Several Arizona businesses are finding their purpose in charitable giving

Corporate social responsibility is a popular trend — the Dove Self-Esteem Project helps women achieve body positivity, the CVS Health and Truth Initiative encourages people to quit smoking — but what if companies made altruism a core part of their business models? Several businesses in Arizona are doing just that.

Because (pronounced bee-koz) is a Phoenix event space that financially supports seven local charity partners using revenue from hosting events. Each time a client rents a space at Because they designate one of those charities to receive 10 percent of the proceeds.

“What you’re going to be doing anyway is going to go a little farther, because what you’re spending goes to support our local community,” said Kathy Sweet, owner of Because and CEO of Automätik, an automotive experiential events and training organization.

Sweet said Automätik bought the building for company events, but she recognized the building’s potential the first time she went there. Sweet was inspired by businesses like the shoe retailer TOMS, which donates a pair of shoes to someone in need for every pair sold, to make supporting the community an inherent part of her event business.

“It has been since day one, that is what we do is give back,” Sweet said. From the start, Sweet only wanted to partner with local-to-Phoenix charities. “We wanted the home-grown, the people here that really care about the local community and have raised up from the local community.”

Because is partnered with Children’s Cancer Network, Arizona Humane Society, Phoenix Rescue Mission, Vet Tix, Hustle PHX, Chrysalis and Owl Love You Forever. Sweet said she and her family chose each charity both for personal reasons and to give clients a variety of causes to support.

“That’s something that’s not necessarily on everyone’s radar, it’s not cancer, but we have unfortunately known quite a few families who have gone through that,” Sweet said about OLYF, a charity that provides homemade blankets and a soft stuffed owl to families who lose their baby before, during or shortly after giving birth. “I guess we also really liked the fact that no one really knows about it.”

Sweet estimated that Because has raised up to $120,000 for its partner charities since its formation in late 2015.

Redemption Market, a Chandler-based fair trade boutique founded by Rhonda LaBatt in 2013, has a related goal: create an ethical supply chain that treats everyone involved fairly, from the people who create and sell the artisanal goods to the customers who buy them. LaBatt calls the practice “conscious capitalism.”

“Who is affected by this?” LaBatt said. “Not only the makers, but the customers, that they receive something well-made and meaningful, and then also the community.”

Redemption Market supports organizations that work to bring freedom to women worldwide, and much of the proceeds support people affected by human trafficking. Customers are extremely receptive, she said.

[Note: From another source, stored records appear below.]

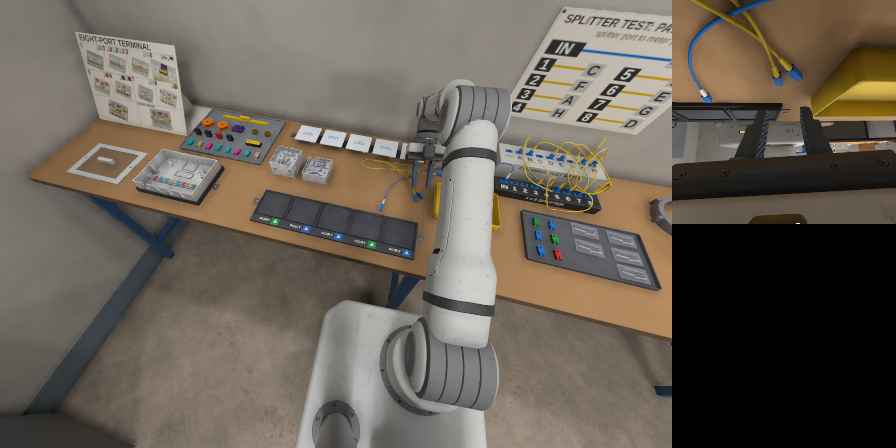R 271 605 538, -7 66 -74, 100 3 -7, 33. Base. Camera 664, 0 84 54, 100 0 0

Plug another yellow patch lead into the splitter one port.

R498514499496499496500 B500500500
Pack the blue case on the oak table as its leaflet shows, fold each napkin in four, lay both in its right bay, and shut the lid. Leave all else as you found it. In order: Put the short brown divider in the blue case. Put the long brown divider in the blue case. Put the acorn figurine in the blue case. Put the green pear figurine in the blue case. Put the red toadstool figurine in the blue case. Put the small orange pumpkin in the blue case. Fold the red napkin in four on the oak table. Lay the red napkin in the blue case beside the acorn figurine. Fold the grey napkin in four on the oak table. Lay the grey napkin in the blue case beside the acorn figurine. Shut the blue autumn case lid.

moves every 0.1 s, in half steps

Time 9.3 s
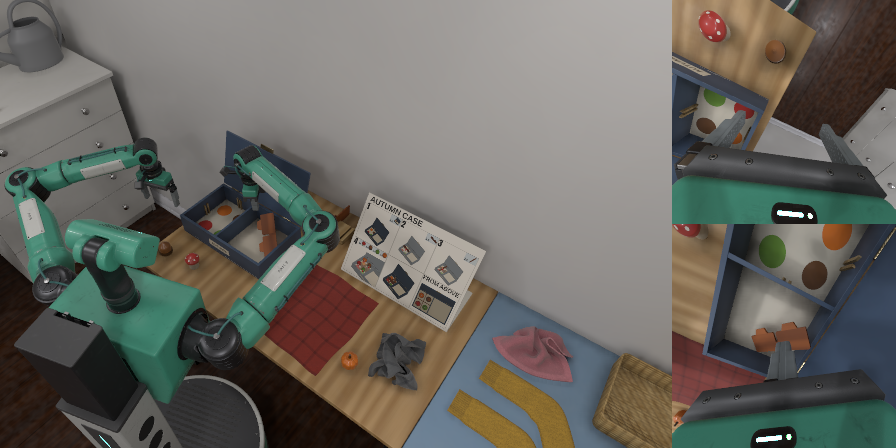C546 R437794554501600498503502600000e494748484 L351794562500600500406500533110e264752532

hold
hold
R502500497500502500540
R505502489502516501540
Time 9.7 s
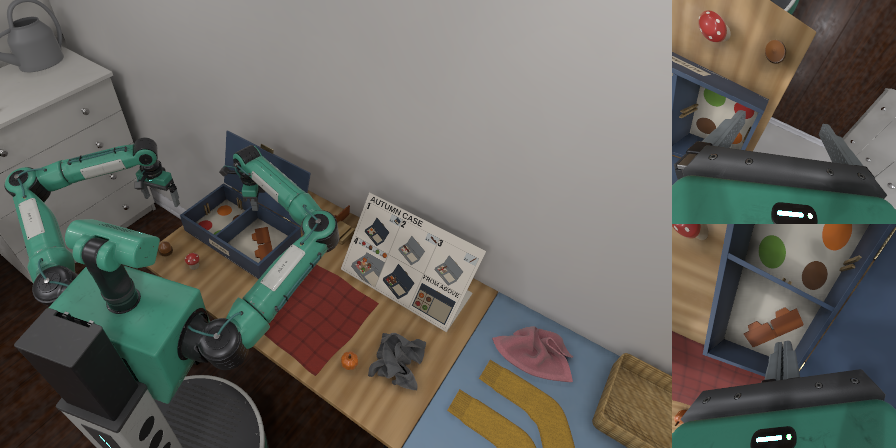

“It’s been overwhelmingly positive,” LaBatt said. “From a customer standpoint, I think a lot of people are aware of some of these really big issues, but they really don’t know how to get involved or what to do to help, and this is a tangible way. Here’s a product, and if you purchase this a woman is helped.”

The market has been “extremely successful” at local farmers markets, in boutiques and online, and the revenue speaks for itself, LaBatt said. Redemption Market has given up to $30,000 per year to the organizations it supports, she said, and opening her own brick-and-mortar location is “the next step.”

Firehouse Subs, a national sandwich restaurant chain founded by Chris and Robin Sorensen and based in Jacksonville, Florida, uses proceeds to give first responders better equipment, training and support through the Firehouse Subs Public Safety Foundation.

“Inspired by their family’s decades of firefighting heritage, the entire concept was built on their father’s return home from the fire station, family dinners (at the station and home) and a firefighter’s need for delicious grub,” said Scott Friedman, area representative and franchisee for Firehouse Subs in Arizona.

The Firehouse Subs Public Safety Foundation was established in 2005 in response to the Sorensens’ experiences with Hurricane Katrina. To-date, the foundation has donated more than $35 million in lifesaving equipment to public safety organizations nationwide.

According to a breakdown from Firehouse Subs, the restaurant chain donated almost $1 million in equipment and supplies to fire and police departments, EMT and ambulance services and other public safety organizations in Arizona in 2017.

“Grants are awarded directly to first responder organizations, as well as municipalities and nonprofit organizations, such as the Fraternal Order of Police (FOP), that provide financial support in public safety,” Friedman said

All three businesses cited Arizona’s enthusiastically expanding workforce, temperate weather and business-friendly community as strong draws for starting a business in Arizona.

“It’s a beautiful place; it’s pretty easy for business,” Sweet said. “The climate’s pretty good, there are lots of young people here, moving here. They make great employees.”